US first lady Michelle Obama is challenging claims she has forcefully imposed her will on White House aides and says people have wrongly tried to portray her as "some kind of angry black woman".
Mrs Obama said she has not read a new book that characterises her as a behind-the-scenes force, whose strong views often draw her into conflict with President Barack Obama's top advisers.
"I never read these books," she told CBS's Gayle King in an interview. "So I've just gotten in the habit of not reading other people's impressions of people."
In the book, Mrs Obama is said to have occasionally bristled at some of the demands and constraints of life in the White House.
In the CBS interview, Mrs Obama said: "I love this job. It has been a privilege from day one."
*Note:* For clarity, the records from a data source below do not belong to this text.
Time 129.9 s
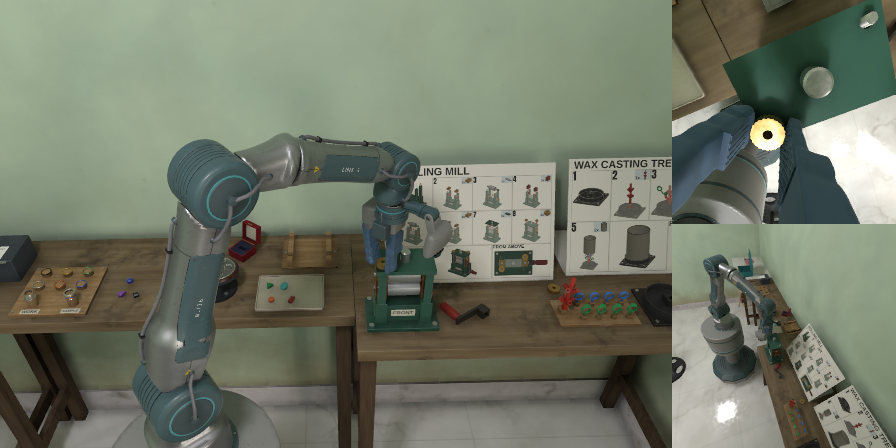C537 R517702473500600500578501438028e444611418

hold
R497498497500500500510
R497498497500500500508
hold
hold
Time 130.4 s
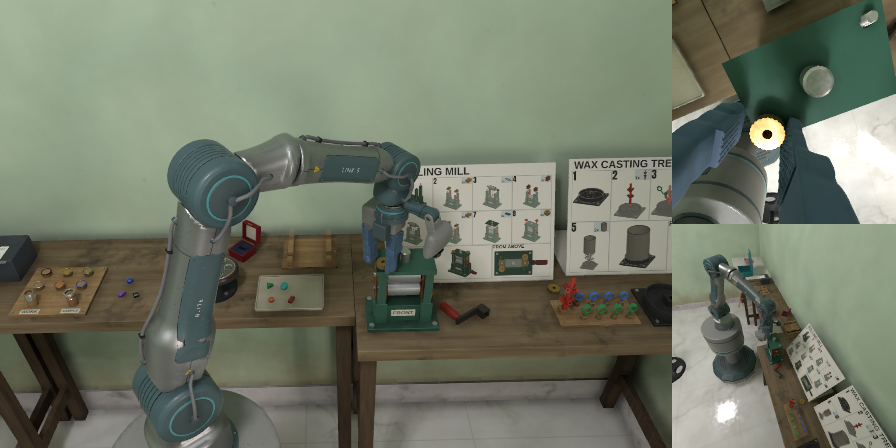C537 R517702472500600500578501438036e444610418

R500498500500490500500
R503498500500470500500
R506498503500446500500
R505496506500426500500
"Now there are challenges," she added. "If there's any anxiety that I feel, it's because I want to make sure that my girls (Malia and Sasha) come out of this on the other end whole."
The book by journalist Jodi Kantor portrays a White House where tensions developed between Mrs Obama and former White House chief of staff Rahm Emanuel and former press secretary and presidential adviser Robert Gibbs.
The book, titled
The Obamas
, describes Mrs Obama as having gone through an evolution from struggle to fulfilment in her role at the White House, while labelling her an “unrecognised force” in pursuing the president’s goals. Neither the president nor his wife agreed to be interviewed for the book.
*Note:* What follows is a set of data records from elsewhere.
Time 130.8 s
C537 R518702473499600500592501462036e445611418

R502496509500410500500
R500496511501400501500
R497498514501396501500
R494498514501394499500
“I do care deeply about my husband,” Mrs Obama said. “I am one of his biggest allies. I am one of his biggest confidants.” But she sought to put aside "this notion" that she sits in meetings.
“I guess it’s just more interesting to imagine this conflicted situation here,” she said. “That’s been an image people have tried to paint of me since the day Barack announced, that I’m some kind of angry black woman.”
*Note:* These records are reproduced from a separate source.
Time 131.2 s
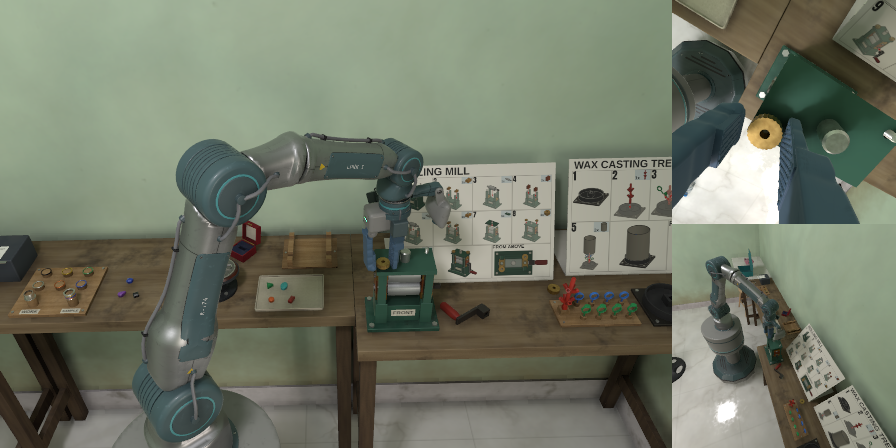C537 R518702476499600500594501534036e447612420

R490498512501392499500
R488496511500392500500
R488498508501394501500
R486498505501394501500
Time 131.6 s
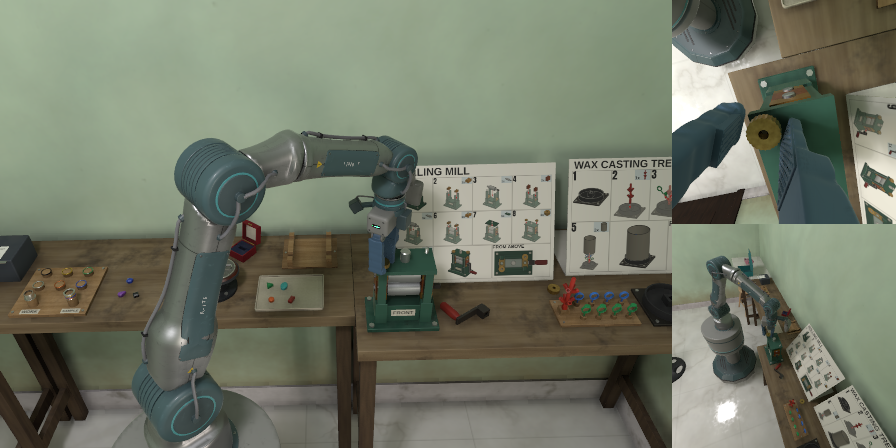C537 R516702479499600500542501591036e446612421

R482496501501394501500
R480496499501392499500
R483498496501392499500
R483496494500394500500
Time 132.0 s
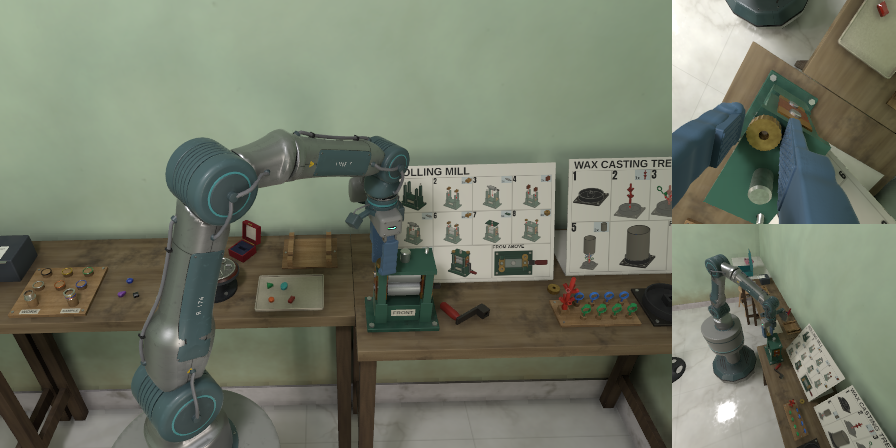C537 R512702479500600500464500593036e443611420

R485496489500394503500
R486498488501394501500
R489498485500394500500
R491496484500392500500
“There will always be people who don’t like me,” Mrs Obama added, and said she could live with that.
Mrs Obama said that she’s "just trying to be me, and I just hope that over time, that people get to know me".
Asked specifically about an assertion of dissension between herself and Mr Emanuel, now the mayor of Chicago, the first lady said she has “never had a cross word” with him. The same, she said, applies to Mr Gibbs, whom she described as a good friend.
“I’m sure we could go day to day and find things people wished they didn’t say to each other,” Mrs,Obama said. “And that’s why I don’t read these books. ... It’s a game, in so many ways, that doesn’t fit. Who can write about what I feel? What third person can tell me what I feel?”
Mrs Obama said that when questions or conflicts arise involving her and the White House staff, her East Wing staff resolves the issue with her husband’s staff in the West Wing.
“If there’s communication that needs to happen, it’s between staffs,” she said. “I don’t have conversations with my husband’s staff.”